Theory of harmonization

According to this theory, both monistic and dualistic theories did not adequately explain the relationship between the international law and municipal law. The other alternative theories have just explained and developed regarding the harmonisation which is having in international law. As per prof. Niboyet,“ these two forces never meet, they are not like a gear. But  like two wheels revolving upon the same axis.”[10] They need not clash and if conflicts arise, municipal law is applied within the internal or domestic legal system, international law is applied to the state and for any breach of obligation of international law.

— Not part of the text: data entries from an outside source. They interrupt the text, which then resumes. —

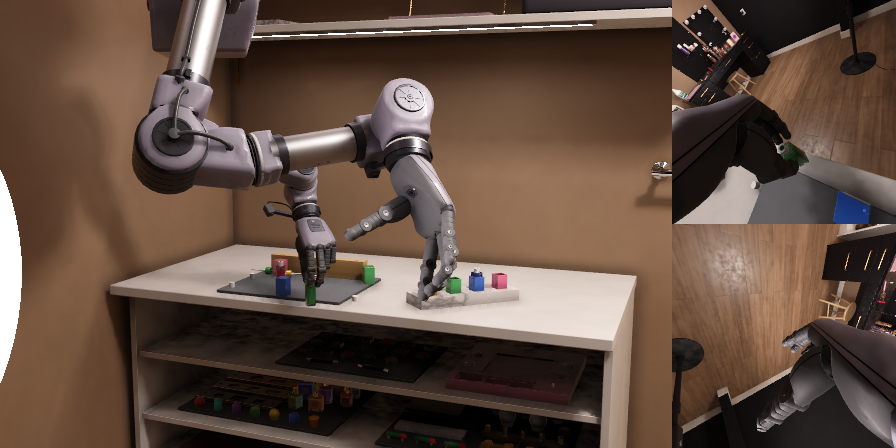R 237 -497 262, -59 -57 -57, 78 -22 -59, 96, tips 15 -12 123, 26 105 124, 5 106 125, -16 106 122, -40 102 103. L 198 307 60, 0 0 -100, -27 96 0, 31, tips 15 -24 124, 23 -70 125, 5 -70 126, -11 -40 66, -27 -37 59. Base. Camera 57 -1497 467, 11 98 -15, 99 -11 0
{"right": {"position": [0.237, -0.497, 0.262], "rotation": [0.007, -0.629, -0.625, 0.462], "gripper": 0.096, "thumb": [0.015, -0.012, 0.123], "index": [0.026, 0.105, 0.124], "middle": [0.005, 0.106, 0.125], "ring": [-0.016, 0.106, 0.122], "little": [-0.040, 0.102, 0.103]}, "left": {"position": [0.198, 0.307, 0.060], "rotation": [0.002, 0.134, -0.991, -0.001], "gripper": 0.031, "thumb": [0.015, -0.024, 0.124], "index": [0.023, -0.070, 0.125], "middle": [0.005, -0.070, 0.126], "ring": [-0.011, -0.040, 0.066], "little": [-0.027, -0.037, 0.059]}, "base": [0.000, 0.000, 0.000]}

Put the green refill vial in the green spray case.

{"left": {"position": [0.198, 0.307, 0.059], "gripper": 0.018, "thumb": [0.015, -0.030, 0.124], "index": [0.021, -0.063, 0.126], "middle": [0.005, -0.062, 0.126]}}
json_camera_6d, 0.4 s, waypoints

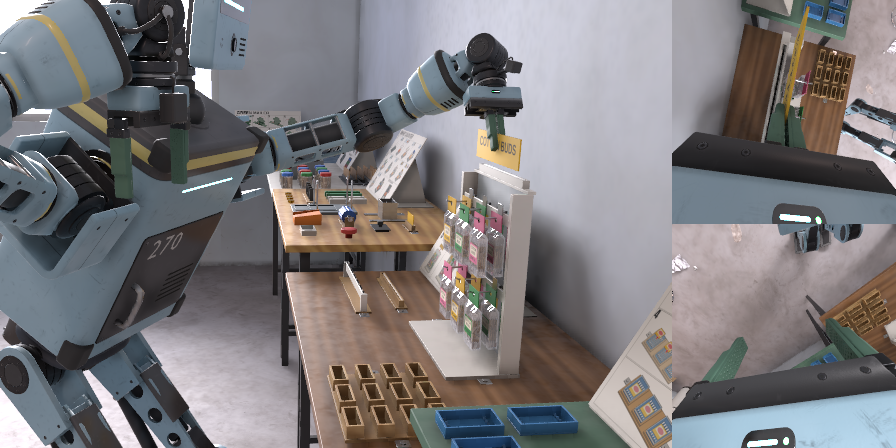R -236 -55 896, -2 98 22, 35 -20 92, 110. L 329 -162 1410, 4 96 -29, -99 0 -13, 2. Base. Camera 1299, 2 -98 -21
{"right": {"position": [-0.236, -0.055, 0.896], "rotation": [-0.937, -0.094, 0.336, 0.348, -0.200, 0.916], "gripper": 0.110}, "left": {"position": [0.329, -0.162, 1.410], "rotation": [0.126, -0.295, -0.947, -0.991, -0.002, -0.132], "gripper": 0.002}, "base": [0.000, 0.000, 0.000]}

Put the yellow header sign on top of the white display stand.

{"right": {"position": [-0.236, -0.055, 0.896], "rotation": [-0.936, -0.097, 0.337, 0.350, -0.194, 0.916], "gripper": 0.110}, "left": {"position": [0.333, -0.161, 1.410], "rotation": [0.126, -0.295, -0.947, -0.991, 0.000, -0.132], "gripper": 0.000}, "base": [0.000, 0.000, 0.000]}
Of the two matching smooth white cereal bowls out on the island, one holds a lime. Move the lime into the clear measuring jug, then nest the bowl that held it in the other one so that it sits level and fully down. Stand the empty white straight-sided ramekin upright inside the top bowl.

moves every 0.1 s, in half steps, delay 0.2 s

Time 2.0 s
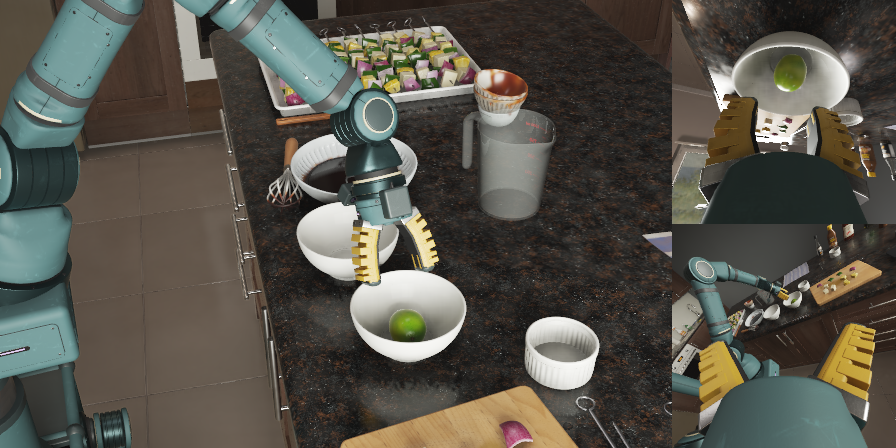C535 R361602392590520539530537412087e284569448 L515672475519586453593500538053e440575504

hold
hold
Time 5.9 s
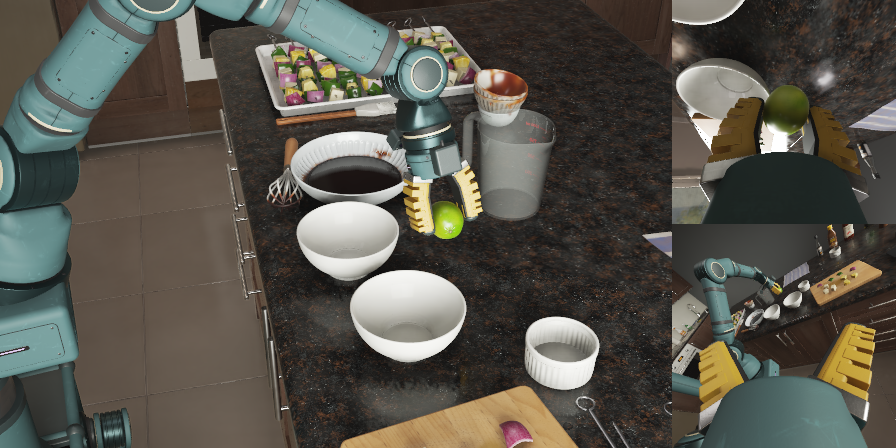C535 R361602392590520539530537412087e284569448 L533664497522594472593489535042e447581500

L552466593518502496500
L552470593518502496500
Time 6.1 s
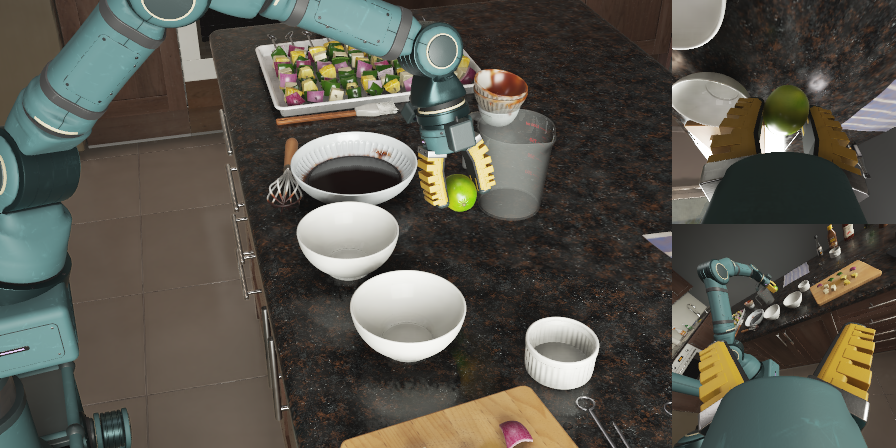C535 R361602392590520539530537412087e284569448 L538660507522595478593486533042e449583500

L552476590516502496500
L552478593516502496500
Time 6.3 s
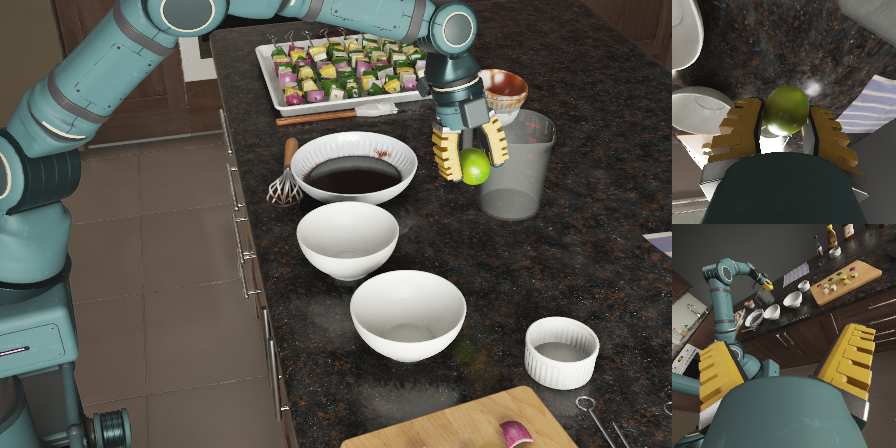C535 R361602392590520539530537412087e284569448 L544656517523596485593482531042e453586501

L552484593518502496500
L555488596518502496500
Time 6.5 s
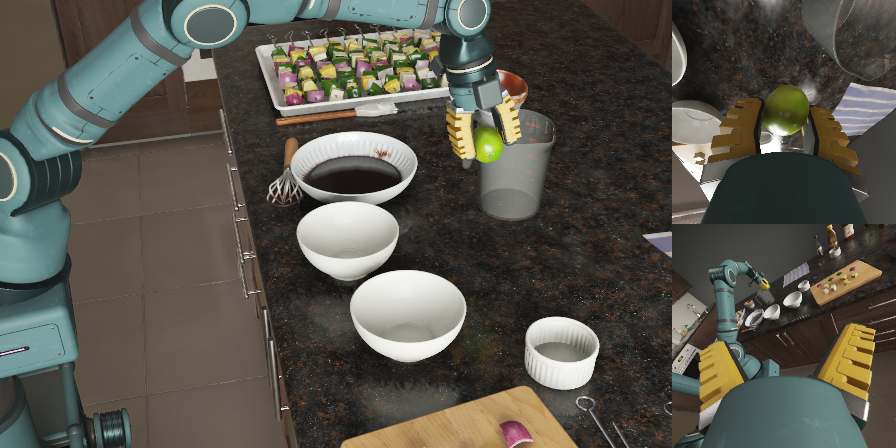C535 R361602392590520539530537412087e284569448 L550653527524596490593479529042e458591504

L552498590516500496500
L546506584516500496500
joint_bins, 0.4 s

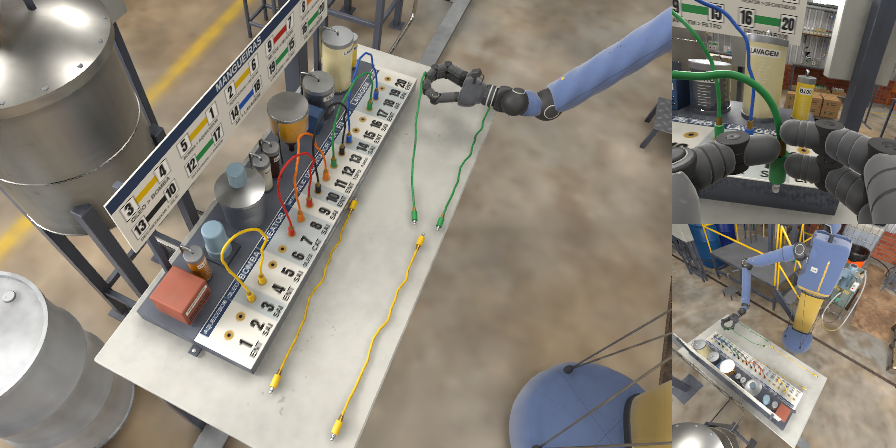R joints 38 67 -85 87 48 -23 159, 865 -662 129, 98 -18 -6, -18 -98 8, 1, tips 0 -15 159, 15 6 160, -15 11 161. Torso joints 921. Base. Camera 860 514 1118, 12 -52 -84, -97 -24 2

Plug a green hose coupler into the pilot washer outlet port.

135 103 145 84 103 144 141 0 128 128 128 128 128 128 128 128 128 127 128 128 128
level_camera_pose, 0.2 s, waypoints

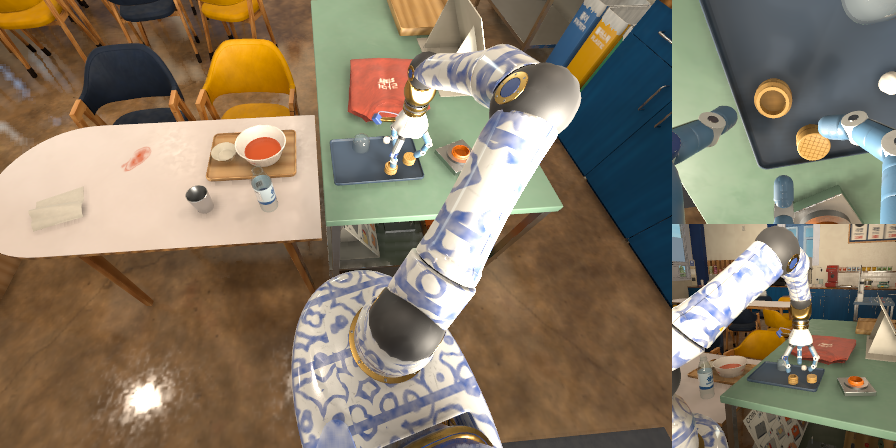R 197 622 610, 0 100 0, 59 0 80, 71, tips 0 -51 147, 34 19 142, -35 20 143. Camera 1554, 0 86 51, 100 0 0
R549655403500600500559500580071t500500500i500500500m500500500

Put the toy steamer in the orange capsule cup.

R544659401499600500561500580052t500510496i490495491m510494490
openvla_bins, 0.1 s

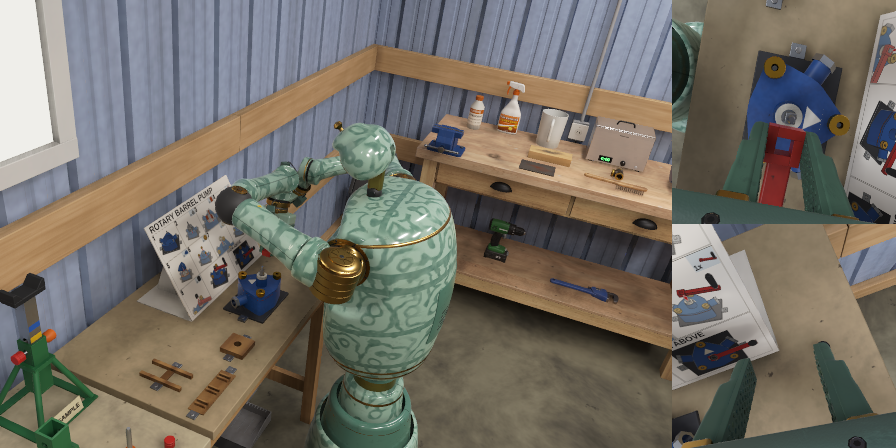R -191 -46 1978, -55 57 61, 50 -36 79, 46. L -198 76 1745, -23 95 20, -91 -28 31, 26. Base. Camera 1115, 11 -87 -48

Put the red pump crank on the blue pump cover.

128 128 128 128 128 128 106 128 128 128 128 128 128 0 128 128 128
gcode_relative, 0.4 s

The relationship between the international law and domestic law is mentioned in the two main theories such as the monistic and dualistic theories. In monistic theory, domestic law and international law are similar laws and there should not be separation among them and it is based on natural law. In dualistic theory, the  international law and internal law are not similar and these are the two separate laws. These both theories have their own perspectives about international law but some countries follow one of these theories purely and some countries follow international law when it is in favour of them. The harmonisation theory states that neither theories explain the relation between the international law and internal law.


[1] Bryan A.Garner(ed.), Black’s Law Dictionary 2392 (8th ed., 2004).

[2]Definition of municipal law, available at: (Last visited on December 25, 2020).

[3] Supra note 1 at 3229.

[4] Ololade O. Shyllon, Monism/Dualism Or Self Executory: The Application Of Human Rights Treaties By Domestic Courts In Africa, Advanced Course On The International Protection Of Human Rights, Held on (Institute For Human Rights, Abo Akademi University, 17-28 Aug 2009), available at:  (last visited on December 25, 2020). 

[5] David Dyzenhua (ed.), Sovereignty A contribution of the theory of public and international law 17 (Berkeley Law, 2019).  

[6] Supra note 4 at 6.

[7] Paust, Jordan J., “Basic Forms of International Law and Monist, Dualist, and Realist Perspectives” SSRN 244-265 (2013). 

[8] The Constitution of India, art. 51.

[9] Relationship between international law and municipal law Flashcards Preview, available at (last visited on December 26, 2020). 

[10] Daniel P O’Connell, “Relationship between International Law and Municipal Law” 48(3) Georgetown Law Journal 440 (1960).